Patients with symptoms suggestive of acute myocardial infarction (AMI) account for about 10% of all emergency department consultations. Rapid identification of AMI, which may be life-threatening, allows the early initiation of evidence-based therapy. Rapid and safe rule-out of AMI allows the timely detection and treatment of alternative causes of acute chest pain—many of which are benign, in which case patients can be reassured and sent home.
ESC guidelines recommend a 0/1-hour algorithm for patients with suspected non-ST-elevation myocardial infarction (NSTEMI).2 Decisions are made using high-sensitivity cardiac troponin (hs-cTn) blood concentrations at presentation and one hour, in conjunction with clinical assessment and an electrocardiogram (ECG). This allows for quicker triage than the previous 0/3-hour algorithm, but there have been questions about the safety of the new procedure.
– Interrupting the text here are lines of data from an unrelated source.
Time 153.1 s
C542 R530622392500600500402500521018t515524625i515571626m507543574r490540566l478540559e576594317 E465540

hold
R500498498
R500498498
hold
This study evaluated the diagnostic performance of the 0/1-hour algorithm using hs-cTnT and hs-cTnI. The study used pooled patient-level data from the prospective APACE and BACC studies.3 A total of 4 350 patients presenting with acute chest pain to the emergency departments of 14 hospitals in six European countries were included.
Hs-cTnT and hs-cTnI blood concentrations were measured at presentation and after one hour. Safety of the algorithm was quantified by the negative predictive value for rule-out of NSTEMI. Performance of the 0/1-hour hs-cTn rule-in, which aims to identify patients eligible for early coronary angiography, was quantified by the positive predictive value for NSTEMI. Efficacy of the algorithm was quantified by the proportion of patients triaged to either rule-out or rule-in.
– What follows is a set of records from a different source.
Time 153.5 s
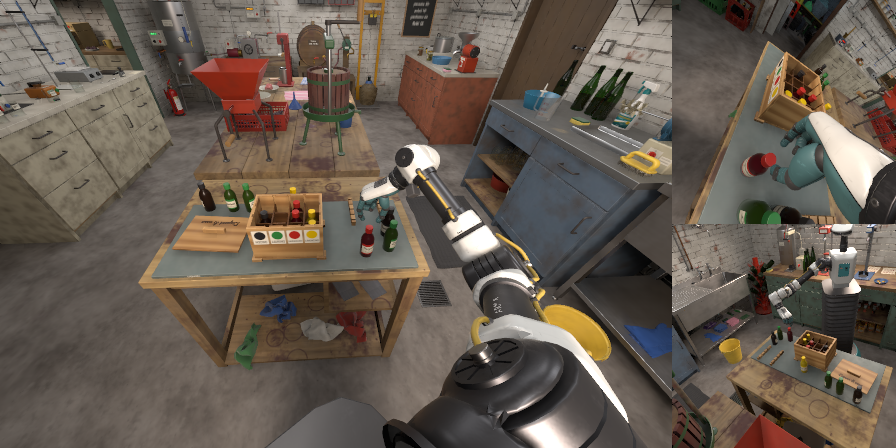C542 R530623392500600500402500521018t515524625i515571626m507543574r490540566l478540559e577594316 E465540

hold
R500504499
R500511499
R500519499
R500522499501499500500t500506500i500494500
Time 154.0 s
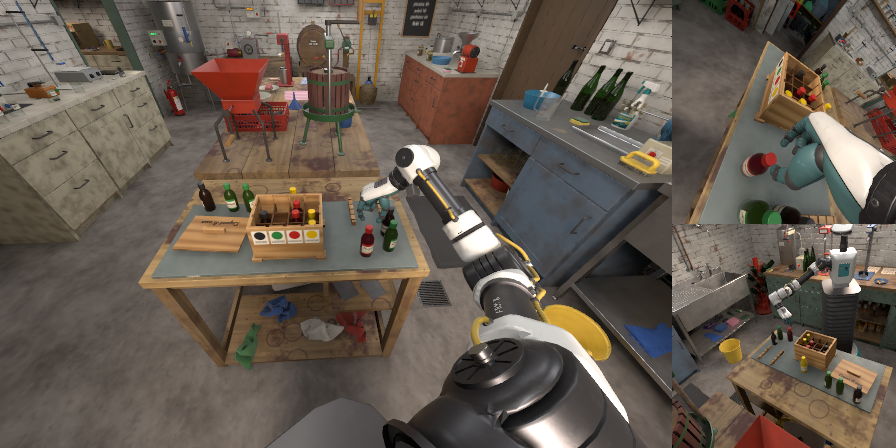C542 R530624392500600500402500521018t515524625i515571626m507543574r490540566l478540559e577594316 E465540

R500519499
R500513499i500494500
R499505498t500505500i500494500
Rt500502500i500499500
NSTEMI was the final diagnosis in 17% of patients. Safety of the 0/1-hour algorithm was very high with both hs-cTn assays: negative predictive values for NSTEMI were 99.8% using hs-cTnT and 99.6% using hs-cTnI. Rule-in performance was good, with a positive predictive value of 74.7% using hs-cTnT and 64.2% using hs-cTnI. Efficacy was very high, with more than two-thirds of patients assigned to either rule-out or rule-in.
Results were similar for the clinically challenging subgroup of patients presenting early (less than three hours) after chest pain onset, with negative predictive values of 99.5% and 99.2% for hs-cTnT and hs-cTnI assays, respectively.
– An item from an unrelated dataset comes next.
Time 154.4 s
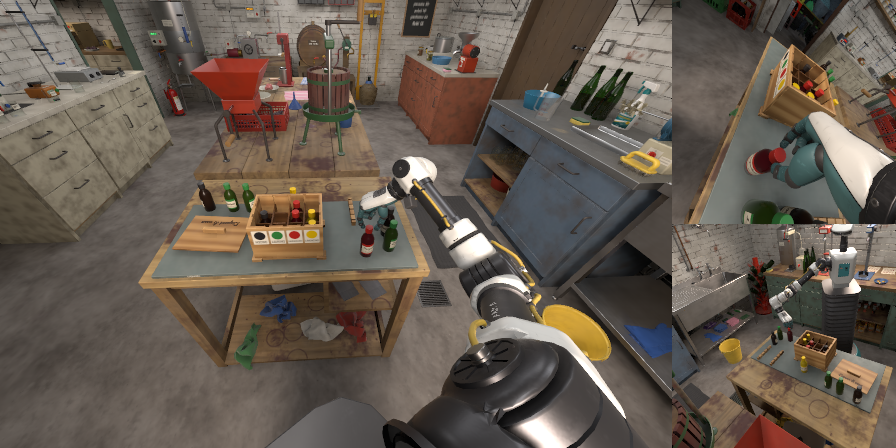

"With this large multicentre analysis using central adjudication we were able to address concerns regarding the suitability of the 0/1-hour algorithm for routine clinical care," said lead author Dr Raphael Twerenbold, senior researcher and cardiology fellow in the Cardiovascular Research Institute Basel, Switzerland. "We found that the algorithm, using either assay, was safe and effective in triaging patients with suspected acute myocardial infarction. Of note, safety was also excellent in the largest ever tested population of patients presenting within the first three hours after chest pain onset."
Prof Christian Mueller, last author and director of the Cardiovascular Research Institute Basel, concluded: "These findings are of immediate and critical clinical relevance as many institutions worldwide are considering switching to the implementation of an accelerated, high-sensitivity cardiac troponin-based diagnostic protocol such as the 0/1-hour algorithm recommended by the ESC."